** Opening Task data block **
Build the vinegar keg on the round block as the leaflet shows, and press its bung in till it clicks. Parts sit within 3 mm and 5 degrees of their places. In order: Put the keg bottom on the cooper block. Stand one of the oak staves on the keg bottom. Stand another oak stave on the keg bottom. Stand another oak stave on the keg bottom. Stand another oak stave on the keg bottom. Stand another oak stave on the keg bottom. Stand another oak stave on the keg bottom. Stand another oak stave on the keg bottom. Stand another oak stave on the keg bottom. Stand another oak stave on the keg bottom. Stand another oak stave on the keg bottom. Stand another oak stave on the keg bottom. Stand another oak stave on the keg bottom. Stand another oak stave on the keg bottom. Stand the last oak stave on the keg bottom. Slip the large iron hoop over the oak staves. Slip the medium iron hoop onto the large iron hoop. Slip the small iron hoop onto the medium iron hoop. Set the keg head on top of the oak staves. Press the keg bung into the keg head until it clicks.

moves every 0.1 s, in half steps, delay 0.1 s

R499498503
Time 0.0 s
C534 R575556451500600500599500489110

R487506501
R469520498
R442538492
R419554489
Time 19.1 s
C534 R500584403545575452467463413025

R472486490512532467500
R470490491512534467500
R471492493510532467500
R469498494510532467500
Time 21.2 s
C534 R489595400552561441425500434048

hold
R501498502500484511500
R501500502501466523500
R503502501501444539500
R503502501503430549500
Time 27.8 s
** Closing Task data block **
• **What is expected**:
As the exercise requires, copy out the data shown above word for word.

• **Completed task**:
Build the vinegar keg on the round block as the leaflet shows, and press its bung in till it clicks. Parts sit within 3 mm and 5 degrees of their places. In order: Put the keg bottom on the cooper block. Stand one of the oak staves on the keg bottom. Stand another oak stave on the keg bottom. Stand another oak stave on the keg bottom. Stand another oak stave on the keg bottom. Stand another oak stave on the keg bottom. Stand another oak stave on the keg bottom. Stand another oak stave on the keg bottom. Stand another oak stave on the keg bottom. Stand another oak stave on the keg bottom. Stand another oak stave on the keg bottom. Stand another oak stave on the keg bottom. Stand another oak stave on the keg bottom. Stand another oak stave on the keg bottom. Stand the last oak stave on the keg bottom. Slip the large iron hoop over the oak staves. Slip the medium iron hoop onto the large iron hoop. Slip the small iron hoop onto the medium iron hoop. Set the keg head on top of the oak staves. Press the keg bung into the keg head until it clicks.

moves every 0.1 s, in half steps, delay 0.1 s

R499498503
Time 0.0 s
C534 R575556451500600500599500489110

R487506501
R469520498
R442538492
R419554489
Time 19.1 s
C534 R500584403545575452467463413025

R472486490512532467500
R470490491512534467500
R471492493510532467500
R469498494510532467500
Time 21.2 s
C534 R489595400552561441425500434048

hold
R501498502500484511500
R501500502501466523500
R503502501501444539500
R503502501503430549500
Time 27.8 s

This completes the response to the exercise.